The Santorini Experiment: How Philosophy Ended Its Ancient Quarrel with Theatre

By Linklater, Andro | Mosaic (Winnipeg), March 2011 | Go to article overview

The Santorini Experiment: How Philosophy Ended Its Ancient Quarrel with Theatre


Linklater, Andro, Mosaic (Winnipeg)


Question: why would ten actors from half a dozen different countries, five professors of philosophy from the United States, Canada, Italy, and South Africa, the director of Switzerland's leading research institute on neuroinformatics, and a professor of theatre at Columbia University meet on the rim of a slumbering volcano in the Aegean Sea? Answer: to challenge one of the basic precepts dominating Western philosophy for the last two-and-a-half thousand years.

It was in the fifth century BCE that Plato declared menacingly that there is an old quarrel between philosophy and poetry. Unlike philosophers, who wanted the truth to emerge from rational argument, poets, actors, and orators, he alleged, used their talents to inspire or bamboozle their audiences for their own satisfaction, without regard for the truth. Consequently they, and indeed artists of all kinds, were to be banned from Plato's ideal republic. Ever since the founder of Western philosophical thought pronounced his fatwa, the divide has remained unbridged.

Both sides aim to discover truths about the human condition, to consider how desirable ends like freedom can flourish, and to grapple with the deceptive differences between thought, speech, and the reality of the outside world. "The theatre is the place where people come to see the truth about life and the social situation," Marlon Brando's drama coach, Stella Adler, used to insist (Obituary, Stella Adler), and Oxford University's professor of logic, Michael Dummett, suggested much the same goal for his teaching: "Philosophy attempts, not to discover new truths about the world, but to gain a clear view of what we already know and believe about it" (Pyke). But while one side relies on reason and logic, the other prizes emotion and art, and neither accepts the value of the other's methods.

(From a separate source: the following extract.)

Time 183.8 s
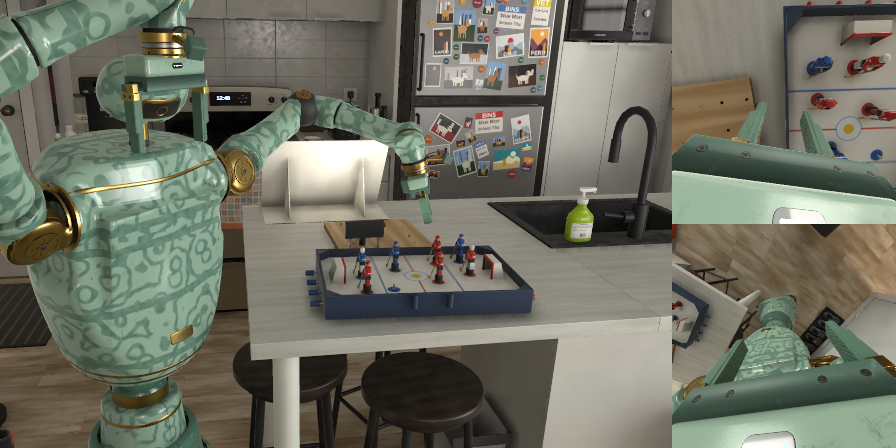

Consequently, when the actress Salome M. Krell and her father, Professor David Farrell Krell, former chair of the philosophy faculty at DePaul University in Chicago, decided in 2009 to bring both sides together for a week of intensive study on the island of Santorini, they were flying not only in the face of history, but also of epistemology, the nature of knowledge. "I grew up among philosophers," Salome Krell explained; "they came to stay with us, Jacques Derrida was a family friend. It seemed weird to me that there should be no connection between what I learned and experienced then and what I do in the theatre now."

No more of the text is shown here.